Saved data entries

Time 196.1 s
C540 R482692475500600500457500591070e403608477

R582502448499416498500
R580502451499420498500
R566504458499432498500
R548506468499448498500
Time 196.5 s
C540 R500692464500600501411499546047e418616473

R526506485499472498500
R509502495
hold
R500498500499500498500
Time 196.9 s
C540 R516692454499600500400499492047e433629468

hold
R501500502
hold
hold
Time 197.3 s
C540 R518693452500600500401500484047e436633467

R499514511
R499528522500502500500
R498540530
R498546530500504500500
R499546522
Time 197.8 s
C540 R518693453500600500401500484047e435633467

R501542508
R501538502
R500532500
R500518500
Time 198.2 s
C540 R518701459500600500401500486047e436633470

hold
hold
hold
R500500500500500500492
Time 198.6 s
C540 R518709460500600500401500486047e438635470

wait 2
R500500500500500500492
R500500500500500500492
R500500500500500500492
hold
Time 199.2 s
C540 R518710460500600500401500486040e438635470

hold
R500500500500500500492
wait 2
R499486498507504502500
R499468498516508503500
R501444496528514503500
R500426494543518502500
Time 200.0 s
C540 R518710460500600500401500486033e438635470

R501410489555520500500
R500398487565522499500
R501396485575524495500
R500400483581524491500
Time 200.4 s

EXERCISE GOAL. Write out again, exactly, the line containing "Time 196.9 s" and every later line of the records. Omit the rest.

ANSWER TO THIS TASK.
Time 196.9 s
C540 R516692454499600500400499492047e433629468

hold
R501500502
hold
hold
Time 197.3 s
C540 R518693452500600500401500484047e436633467

R499514511
R499528522500502500500
R498540530
R498546530500504500500
R499546522
Time 197.8 s
C540 R518693453500600500401500484047e435633467

R501542508
R501538502
R500532500
R500518500
Time 198.2 s
C540 R518701459500600500401500486047e436633470

hold
hold
hold
R500500500500500500492
Time 198.6 s
C540 R518709460500600500401500486047e438635470

wait 2
R500500500500500500492
R500500500500500500492
R500500500500500500492
hold
Time 199.2 s
C540 R518710460500600500401500486040e438635470

hold
R500500500500500500492
wait 2
R499486498507504502500
R499468498516508503500
R501444496528514503500
R500426494543518502500
Time 200.0 s
C540 R518710460500600500401500486033e438635470

R501410489555520500500
R500398487565522499500
R501396485575524495500
R500400483581524491500
Time 200.4 s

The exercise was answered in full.